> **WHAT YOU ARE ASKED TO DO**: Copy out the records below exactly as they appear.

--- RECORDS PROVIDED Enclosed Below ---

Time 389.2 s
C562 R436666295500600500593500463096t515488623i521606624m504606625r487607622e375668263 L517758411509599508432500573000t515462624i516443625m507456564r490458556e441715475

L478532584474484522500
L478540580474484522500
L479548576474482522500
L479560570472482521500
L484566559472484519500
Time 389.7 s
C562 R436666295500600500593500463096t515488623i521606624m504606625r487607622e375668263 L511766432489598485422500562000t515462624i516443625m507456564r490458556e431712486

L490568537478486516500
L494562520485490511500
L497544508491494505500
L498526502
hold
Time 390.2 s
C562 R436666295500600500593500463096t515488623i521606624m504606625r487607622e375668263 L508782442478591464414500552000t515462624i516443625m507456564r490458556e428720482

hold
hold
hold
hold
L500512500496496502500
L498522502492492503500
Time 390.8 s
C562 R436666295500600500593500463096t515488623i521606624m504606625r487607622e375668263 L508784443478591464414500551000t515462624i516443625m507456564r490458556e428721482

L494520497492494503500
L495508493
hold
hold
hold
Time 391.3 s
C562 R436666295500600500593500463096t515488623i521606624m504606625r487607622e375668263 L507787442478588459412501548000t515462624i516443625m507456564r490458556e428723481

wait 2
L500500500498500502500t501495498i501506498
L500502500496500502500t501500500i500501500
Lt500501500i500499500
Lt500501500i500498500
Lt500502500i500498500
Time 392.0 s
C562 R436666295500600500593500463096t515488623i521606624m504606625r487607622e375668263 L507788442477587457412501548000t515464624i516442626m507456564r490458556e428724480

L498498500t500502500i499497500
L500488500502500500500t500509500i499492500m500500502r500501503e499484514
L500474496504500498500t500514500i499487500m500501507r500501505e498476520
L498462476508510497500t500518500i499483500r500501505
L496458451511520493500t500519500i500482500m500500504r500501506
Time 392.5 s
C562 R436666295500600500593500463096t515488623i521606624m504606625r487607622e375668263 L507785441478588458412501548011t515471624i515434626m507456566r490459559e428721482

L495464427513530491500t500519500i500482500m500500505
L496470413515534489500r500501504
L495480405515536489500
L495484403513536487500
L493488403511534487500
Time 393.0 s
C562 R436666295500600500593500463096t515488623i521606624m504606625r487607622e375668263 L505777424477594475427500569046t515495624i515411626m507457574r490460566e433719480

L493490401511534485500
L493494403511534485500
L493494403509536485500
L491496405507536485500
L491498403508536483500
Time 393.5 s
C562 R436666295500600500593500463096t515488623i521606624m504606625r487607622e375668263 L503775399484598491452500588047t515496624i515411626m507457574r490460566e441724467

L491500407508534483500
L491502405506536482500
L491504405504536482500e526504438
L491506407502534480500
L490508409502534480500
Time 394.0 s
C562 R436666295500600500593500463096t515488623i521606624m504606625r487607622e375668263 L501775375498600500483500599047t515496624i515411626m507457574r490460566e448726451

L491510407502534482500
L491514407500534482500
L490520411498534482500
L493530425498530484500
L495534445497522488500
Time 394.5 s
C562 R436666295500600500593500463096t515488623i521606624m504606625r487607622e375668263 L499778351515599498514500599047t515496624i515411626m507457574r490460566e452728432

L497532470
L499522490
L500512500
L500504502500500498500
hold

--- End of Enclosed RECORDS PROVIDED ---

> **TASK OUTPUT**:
Time 389.2 s
C562 R436666295500600500593500463096t515488623i521606624m504606625r487607622e375668263 L517758411509599508432500573000t515462624i516443625m507456564r490458556e441715475

L478532584474484522500
L478540580474484522500
L479548576474482522500
L479560570472482521500
L484566559472484519500
Time 389.7 s
C562 R436666295500600500593500463096t515488623i521606624m504606625r487607622e375668263 L511766432489598485422500562000t515462624i516443625m507456564r490458556e431712486

L490568537478486516500
L494562520485490511500
L497544508491494505500
L498526502
hold
Time 390.2 s
C562 R436666295500600500593500463096t515488623i521606624m504606625r487607622e375668263 L508782442478591464414500552000t515462624i516443625m507456564r490458556e428720482

hold
hold
hold
hold
L500512500496496502500
L498522502492492503500
Time 390.8 s
C562 R436666295500600500593500463096t515488623i521606624m504606625r487607622e375668263 L508784443478591464414500551000t515462624i516443625m507456564r490458556e428721482

L494520497492494503500
L495508493
hold
hold
hold
Time 391.3 s
C562 R436666295500600500593500463096t515488623i521606624m504606625r487607622e375668263 L507787442478588459412501548000t515462624i516443625m507456564r490458556e428723481

wait 2
L500500500498500502500t501495498i501506498
L500502500496500502500t501500500i500501500
Lt500501500i500499500
Lt500501500i500498500
Lt500502500i500498500
Time 392.0 s
C562 R436666295500600500593500463096t515488623i521606624m504606625r487607622e375668263 L507788442477587457412501548000t515464624i516442626m507456564r490458556e428724480

L498498500t500502500i499497500
L500488500502500500500t500509500i499492500m500500502r500501503e499484514
L500474496504500498500t500514500i499487500m500501507r500501505e498476520
L498462476508510497500t500518500i499483500r500501505
L496458451511520493500t500519500i500482500m500500504r500501506
Time 392.5 s
C562 R436666295500600500593500463096t515488623i521606624m504606625r487607622e375668263 L507785441478588458412501548011t515471624i515434626m507456566r490459559e428721482

L495464427513530491500t500519500i500482500m500500505
L496470413515534489500r500501504
L495480405515536489500
L495484403513536487500
L493488403511534487500
Time 393.0 s
C562 R436666295500600500593500463096t515488623i521606624m504606625r487607622e375668263 L505777424477594475427500569046t515495624i515411626m507457574r490460566e433719480

L493490401511534485500
L493494403511534485500
L493494403509536485500
L491496405507536485500
L491498403508536483500
Time 393.5 s
C562 R436666295500600500593500463096t515488623i521606624m504606625r487607622e375668263 L503775399484598491452500588047t515496624i515411626m507457574r490460566e441724467

L491500407508534483500
L491502405506536482500
L491504405504536482500e526504438
L491506407502534480500
L490508409502534480500
Time 394.0 s
C562 R436666295500600500593500463096t515488623i521606624m504606625r487607622e375668263 L501775375498600500483500599047t515496624i515411626m507457574r490460566e448726451

L491510407502534482500
L491514407500534482500
L490520411498534482500
L493530425498530484500
L495534445497522488500
Time 394.5 s
C562 R436666295500600500593500463096t515488623i521606624m504606625r487607622e375668263 L499778351515599498514500599047t515496624i515411626m507457574r490460566e452728432

L497532470
L499522490
L500512500
L500504502500500498500
hold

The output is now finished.